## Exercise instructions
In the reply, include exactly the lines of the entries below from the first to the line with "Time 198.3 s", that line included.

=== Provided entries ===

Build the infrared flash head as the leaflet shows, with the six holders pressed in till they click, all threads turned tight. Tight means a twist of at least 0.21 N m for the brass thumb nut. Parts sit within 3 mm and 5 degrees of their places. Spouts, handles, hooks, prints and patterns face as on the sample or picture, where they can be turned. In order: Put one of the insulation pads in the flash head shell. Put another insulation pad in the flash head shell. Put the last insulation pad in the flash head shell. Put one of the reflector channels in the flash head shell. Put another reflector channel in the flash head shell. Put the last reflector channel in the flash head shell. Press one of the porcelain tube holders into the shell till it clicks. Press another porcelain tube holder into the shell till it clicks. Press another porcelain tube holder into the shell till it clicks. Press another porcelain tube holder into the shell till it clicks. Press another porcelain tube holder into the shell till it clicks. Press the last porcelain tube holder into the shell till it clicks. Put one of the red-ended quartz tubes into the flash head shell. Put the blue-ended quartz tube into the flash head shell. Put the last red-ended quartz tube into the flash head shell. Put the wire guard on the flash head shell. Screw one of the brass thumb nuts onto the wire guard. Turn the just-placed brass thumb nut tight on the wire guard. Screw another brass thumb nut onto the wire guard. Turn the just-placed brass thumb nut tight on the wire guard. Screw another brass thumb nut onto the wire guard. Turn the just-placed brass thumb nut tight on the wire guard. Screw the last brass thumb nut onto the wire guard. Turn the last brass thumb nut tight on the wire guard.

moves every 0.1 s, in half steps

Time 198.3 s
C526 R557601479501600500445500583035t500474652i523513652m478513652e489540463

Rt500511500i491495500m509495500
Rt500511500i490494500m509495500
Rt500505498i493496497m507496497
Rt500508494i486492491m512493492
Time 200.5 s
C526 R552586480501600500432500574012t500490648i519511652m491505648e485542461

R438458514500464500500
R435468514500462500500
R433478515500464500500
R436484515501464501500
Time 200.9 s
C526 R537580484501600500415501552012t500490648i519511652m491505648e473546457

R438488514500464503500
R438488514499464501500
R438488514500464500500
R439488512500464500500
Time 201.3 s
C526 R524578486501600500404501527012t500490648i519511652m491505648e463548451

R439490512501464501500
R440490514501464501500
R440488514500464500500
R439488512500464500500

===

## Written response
Build the infrared flash head as the leaflet shows, with the six holders pressed in till they click, all threads turned tight. Tight means a twist of at least 0.21 N m for the brass thumb nut. Parts sit within 3 mm and 5 degrees of their places. Spouts, handles, hooks, prints and patterns face as on the sample or picture, where they can be turned. In order: Put one of the insulation pads in the flash head shell. Put another insulation pad in the flash head shell. Put the last insulation pad in the flash head shell. Put one of the reflector channels in the flash head shell. Put another reflector channel in the flash head shell. Put the last reflector channel in the flash head shell. Press one of the porcelain tube holders into the shell till it clicks. Press another porcelain tube holder into the shell till it clicks. Press another porcelain tube holder into the shell till it clicks. Press another porcelain tube holder into the shell till it clicks. Press another porcelain tube holder into the shell till it clicks. Press the last porcelain tube holder into the shell till it clicks. Put one of the red-ended quartz tubes into the flash head shell. Put the blue-ended quartz tube into the flash head shell. Put the last red-ended quartz tube into the flash head shell. Put the wire guard on the flash head shell. Screw one of the brass thumb nuts onto the wire guard. Turn the just-placed brass thumb nut tight on the wire guard. Screw another brass thumb nut onto the wire guard. Turn the just-placed brass thumb nut tight on the wire guard. Screw another brass thumb nut onto the wire guard. Turn the just-placed brass thumb nut tight on the wire guard. Screw the last brass thumb nut onto the wire guard. Turn the last brass thumb nut tight on the wire guard.

moves every 0.1 s, in half steps

Time 198.3 s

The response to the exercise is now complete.